Halfway down the stairs, he suddenly felt that he was the only person in the house. Every room stretched dark and empty in his mind like things revealed by some threatening force, and he almost missed a step. Every bullet in every casing in every magazine in the house felt pointed at him. Just a mass of flesh on a staircase waiting to hurt.
He took the last steps two at a time and when he turned at the bottom, Sam’s face floated in TV light in the living room. She looked over at him, eyes glowing like moonstones. Nothing but pure curiosity in them. A thing to be protected, just as exposed as he was. Stepping into the dark living room, the fear remained, a thing to be endured.
“You ready? You weren’t just up there beating it were you?”
“No, I like to go into these things fully loaded.”
“Nice.” She winced at him and left the controller on the table and her immobile avatar got gunned down by a figure bunny hopping across the screen. In the kitchen, they got two water bottles out of the fridge. Gradie noticed a Jericho 9mm in the door shelf and five frag grenades in the crisper. Sam took her bag with her into the garage.
“Are we coming back here afterwards?” Gradie asked.
“No. Never want to go to the same place twice in one day, at the least.” She set her bag in the back seat and opened up one of the shelves.
“So, what? Another safe house?”
“One thing at a time. Here.” She passed him a plate carrier, a soft armor low profile kind the twins had cooked up, and put the plates on a small table. He took his jacket off and started putting them on.
“Shouldn’t we have a place in mind?”
“No, because we might end up trying to lose the cops and wind up on the other side of town anyway,” Sam said.
“Or one of you might get shot and we’ll need a place with a sterile room.” EP came in suddenly.
“How many you think are gonna be there?” Gradie asked.
“Hopefully zero. If any show up, run.” She clicked off the line.
Sam chambered a round into something and shut the passenger door. She came around to the driver's side door with a pistol in her hand, a subcompact Beretta PX4 Storm with the stealth decockers. She put it in her coat pocket and got in the jeep.
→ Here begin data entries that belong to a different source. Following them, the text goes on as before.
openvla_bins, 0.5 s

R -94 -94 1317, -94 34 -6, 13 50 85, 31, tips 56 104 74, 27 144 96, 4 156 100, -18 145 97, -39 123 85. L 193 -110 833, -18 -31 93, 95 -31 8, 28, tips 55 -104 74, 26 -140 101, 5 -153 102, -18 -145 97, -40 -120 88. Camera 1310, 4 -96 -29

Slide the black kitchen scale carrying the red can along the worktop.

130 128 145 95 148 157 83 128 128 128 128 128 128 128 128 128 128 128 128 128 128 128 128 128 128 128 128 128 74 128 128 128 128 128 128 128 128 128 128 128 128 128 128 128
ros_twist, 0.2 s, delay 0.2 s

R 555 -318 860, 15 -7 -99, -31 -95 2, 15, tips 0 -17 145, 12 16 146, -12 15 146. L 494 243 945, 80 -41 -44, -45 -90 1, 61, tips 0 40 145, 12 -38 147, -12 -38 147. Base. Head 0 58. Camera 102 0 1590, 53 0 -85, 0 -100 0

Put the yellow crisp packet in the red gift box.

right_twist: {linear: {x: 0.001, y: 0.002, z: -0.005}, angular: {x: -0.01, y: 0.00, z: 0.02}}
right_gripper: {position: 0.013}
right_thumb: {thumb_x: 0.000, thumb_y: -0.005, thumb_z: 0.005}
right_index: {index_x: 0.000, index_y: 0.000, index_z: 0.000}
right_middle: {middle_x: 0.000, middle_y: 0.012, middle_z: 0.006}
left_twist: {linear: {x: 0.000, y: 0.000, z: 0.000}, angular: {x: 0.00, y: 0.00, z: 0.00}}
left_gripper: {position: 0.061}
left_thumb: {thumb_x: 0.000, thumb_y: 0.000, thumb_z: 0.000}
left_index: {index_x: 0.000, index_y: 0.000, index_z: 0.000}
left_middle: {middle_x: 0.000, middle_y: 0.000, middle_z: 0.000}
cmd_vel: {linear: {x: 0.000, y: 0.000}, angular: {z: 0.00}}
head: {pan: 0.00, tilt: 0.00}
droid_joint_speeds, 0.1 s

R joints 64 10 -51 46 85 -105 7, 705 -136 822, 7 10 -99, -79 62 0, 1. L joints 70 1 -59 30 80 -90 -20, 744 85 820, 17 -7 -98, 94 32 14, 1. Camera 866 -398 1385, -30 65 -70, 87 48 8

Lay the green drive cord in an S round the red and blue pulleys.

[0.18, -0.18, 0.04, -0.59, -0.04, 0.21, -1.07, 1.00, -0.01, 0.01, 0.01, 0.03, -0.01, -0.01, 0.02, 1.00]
“Get in the back.” There was no taunting in her voice this time and Gradie got in without a word. He saw the stock of a weapon over the edge of the passenger seat. The garage light went out as the door went up and Sam’s face was lit up like an angel as she watched a rearview camera in the dash.
Gradie looked out the back window. A solid sheet of rain. The streetlights floating in clouds of chaos. They backed out and the downpour took over the windows and everything was water until Sam flipped on the front and rear wipers, then it was like moving through a tunnel.
Sam flipped on the stereo and Juno by ASC gave the entire ride an extra otherworldly feel, but it was the reality of the situation that had Gradie’s heart beating out of his chest.